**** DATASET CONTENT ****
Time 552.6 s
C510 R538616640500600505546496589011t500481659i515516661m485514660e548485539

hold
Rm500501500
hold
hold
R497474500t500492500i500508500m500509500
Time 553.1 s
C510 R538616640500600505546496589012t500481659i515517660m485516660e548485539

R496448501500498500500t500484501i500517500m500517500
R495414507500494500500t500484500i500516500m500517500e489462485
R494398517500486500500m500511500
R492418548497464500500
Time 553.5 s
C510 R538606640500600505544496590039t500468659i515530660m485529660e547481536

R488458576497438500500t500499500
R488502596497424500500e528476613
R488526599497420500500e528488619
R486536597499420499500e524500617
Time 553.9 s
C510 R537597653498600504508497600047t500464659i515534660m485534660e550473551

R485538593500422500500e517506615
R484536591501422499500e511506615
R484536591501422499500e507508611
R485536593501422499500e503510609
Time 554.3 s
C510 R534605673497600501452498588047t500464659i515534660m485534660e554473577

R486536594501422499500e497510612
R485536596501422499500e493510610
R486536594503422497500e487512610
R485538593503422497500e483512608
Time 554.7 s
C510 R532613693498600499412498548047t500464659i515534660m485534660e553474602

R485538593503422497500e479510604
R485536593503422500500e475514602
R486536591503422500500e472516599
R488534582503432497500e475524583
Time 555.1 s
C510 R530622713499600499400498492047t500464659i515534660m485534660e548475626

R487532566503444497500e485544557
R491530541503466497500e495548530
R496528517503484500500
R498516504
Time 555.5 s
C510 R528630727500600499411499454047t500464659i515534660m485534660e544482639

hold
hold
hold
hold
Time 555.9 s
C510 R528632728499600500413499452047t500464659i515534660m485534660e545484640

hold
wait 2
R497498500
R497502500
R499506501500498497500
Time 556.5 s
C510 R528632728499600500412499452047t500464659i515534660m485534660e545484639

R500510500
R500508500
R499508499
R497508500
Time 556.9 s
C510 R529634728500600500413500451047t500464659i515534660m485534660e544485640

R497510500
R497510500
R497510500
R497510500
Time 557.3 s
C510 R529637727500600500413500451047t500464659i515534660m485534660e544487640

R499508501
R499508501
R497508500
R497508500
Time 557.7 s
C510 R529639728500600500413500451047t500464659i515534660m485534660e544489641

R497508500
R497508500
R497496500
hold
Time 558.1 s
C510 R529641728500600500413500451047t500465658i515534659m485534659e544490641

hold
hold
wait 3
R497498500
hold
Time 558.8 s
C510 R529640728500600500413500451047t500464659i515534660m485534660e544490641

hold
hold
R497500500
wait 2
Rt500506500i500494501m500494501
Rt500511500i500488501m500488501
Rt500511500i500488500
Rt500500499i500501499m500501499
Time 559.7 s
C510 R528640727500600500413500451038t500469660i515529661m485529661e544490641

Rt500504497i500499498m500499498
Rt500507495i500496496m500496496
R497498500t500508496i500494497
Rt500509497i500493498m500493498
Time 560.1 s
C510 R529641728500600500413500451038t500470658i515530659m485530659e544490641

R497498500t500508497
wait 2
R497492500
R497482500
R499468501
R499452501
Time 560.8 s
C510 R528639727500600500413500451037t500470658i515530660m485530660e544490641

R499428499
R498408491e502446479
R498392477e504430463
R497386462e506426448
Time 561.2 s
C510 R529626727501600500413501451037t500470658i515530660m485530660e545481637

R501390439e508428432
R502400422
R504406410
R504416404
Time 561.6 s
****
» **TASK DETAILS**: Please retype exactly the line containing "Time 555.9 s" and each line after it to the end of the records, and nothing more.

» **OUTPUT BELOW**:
Time 555.9 s
C510 R528632728499600500413499452047t500464659i515534660m485534660e545484640

hold
wait 2
R497498500
R497502500
R499506501500498497500
Time 556.5 s
C510 R528632728499600500412499452047t500464659i515534660m485534660e545484639

R500510500
R500508500
R499508499
R497508500
Time 556.9 s
C510 R529634728500600500413500451047t500464659i515534660m485534660e544485640

R497510500
R497510500
R497510500
R497510500
Time 557.3 s
C510 R529637727500600500413500451047t500464659i515534660m485534660e544487640

R499508501
R499508501
R497508500
R497508500
Time 557.7 s
C510 R529639728500600500413500451047t500464659i515534660m485534660e544489641

R497508500
R497508500
R497496500
hold
Time 558.1 s
C510 R529641728500600500413500451047t500465658i515534659m485534659e544490641

hold
hold
wait 3
R497498500
hold
Time 558.8 s
C510 R529640728500600500413500451047t500464659i515534660m485534660e544490641

hold
hold
R497500500
wait 2
Rt500506500i500494501m500494501
Rt500511500i500488501m500488501
Rt500511500i500488500
Rt500500499i500501499m500501499
Time 559.7 s
C510 R528640727500600500413500451038t500469660i515529661m485529661e544490641

Rt500504497i500499498m500499498
Rt500507495i500496496m500496496
R497498500t500508496i500494497
Rt500509497i500493498m500493498
Time 560.1 s
C510 R529641728500600500413500451038t500470658i515530659m485530659e544490641

R497498500t500508497
wait 2
R497492500
R497482500
R499468501
R499452501
Time 560.8 s
C510 R528639727500600500413500451037t500470658i515530660m485530660e544490641

R499428499
R498408491e502446479
R498392477e504430463
R497386462e506426448
Time 561.2 s
C510 R529626727501600500413501451037t500470658i515530660m485530660e545481637

R501390439e508428432
R502400422
R504406410
R504416404
Time 561.6 s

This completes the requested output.